GF to get $1.5B from CHIPS Act for new NY fab, two fab upgrades

GlobalFoundries won a preliminary grant of $1.5 billion and $1.6 billion in loans under the CHIPS Act, US officials announced Monday, with the award to be split between a new 300mm fab in Malta, New York, and two other projects in New York and Vermont.

The funding, as well as an investment tax credit for chip manufacturing, “are central to the next chapter of the GlobalFoundries story and our industry,” said GF CEO Thomas Caulfield, in a statement. He and executives from Intel and Micron have been among the most vocal US executives pushing for strengthening US-based chip fabs to strengthen the supply chain.

GF, especially, has a history as a defense supplier of chips. The overall GF expansion with the grants and loans will help US economic and national security by increasing capacity and onshoring technologies in the US for the first time that are especially important to defense and intelligence community, US officials said. GF has multiple factories designated as Trusted Foundries by the Department of Defense and the funding “is expected to strengthen those ties,” CHIPS for America, a part of NIST within the Commerce Department, said in a statement.

DOD relies on GF chips for various defense uses including satellite and space communications and for the  James Web telescope and the International Space Station.

The new 300mm fab will produce tech not currently available in the US, while part of the remainder of the $1.5 grant would go to expansion of an existing facility in Malta, NY, as part of a strategic deal with GM for automotive chips. The new fab and the expanded fab will triple the capacity of the Malta campus over 10 years to increase annual wafer production to 1 million. 

The grant will also support revitalization of a fab in Burlington, Vermont, to commercialize new 200mm water technologies. It would be the first US facility for high-volume production of next generation Gallium Nitride on Silicon for use in electric vehicles, power grid, 5G and 6G smartphones and other tech. An onsite solar energy system is planned there to supply 9% of the sites’ annual electricity.
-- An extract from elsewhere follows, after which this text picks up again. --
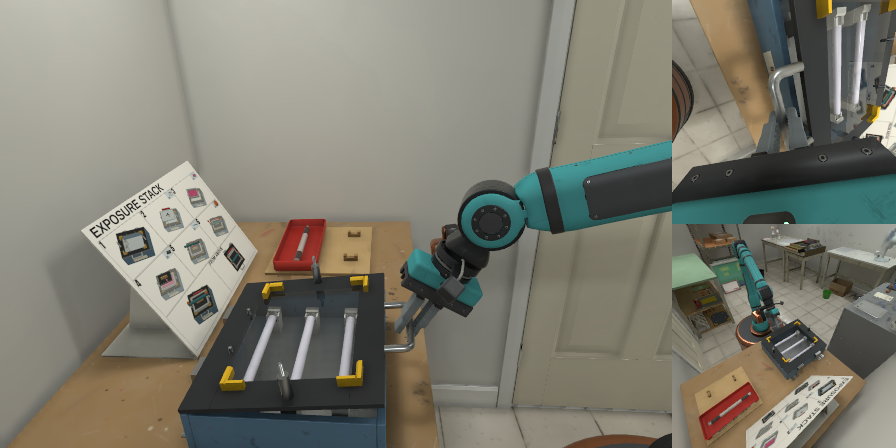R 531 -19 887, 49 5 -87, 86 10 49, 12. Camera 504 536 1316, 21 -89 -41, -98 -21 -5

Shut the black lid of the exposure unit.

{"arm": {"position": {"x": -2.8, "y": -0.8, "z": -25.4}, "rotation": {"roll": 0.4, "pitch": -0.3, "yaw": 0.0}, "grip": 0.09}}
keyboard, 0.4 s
Federal officials said the projects will generate 1,500 manufacturing jobs and 9,000 construction jobs over the next 10 years.   With grants, loans and private investment, the potential total investment for BF is $12.5 billion.

The $1.5 billiion proposed grant is the largest of three grants issues so far with previous grants to Microchip Technology and BAE Systems. Intel and Micron are lined up for even larger grants.  TSMC, based in Taiwan, and Samsung, based in South Korea, have also proposed large fab projects in the US.

In response to the GF awards, the Semiconductor Industry Association commended the GF grant. “The CHIPS Act is working…” SIA said in a statement. The CHIPS Act, signed into law in 2022, includes $53 billion, including $11 billion for R&D and workforce development and $39 billion for grants.  Earlier in February, $5 billion in CHIPS Act funds was authorized for research at a new National Semiconductor Technology Center.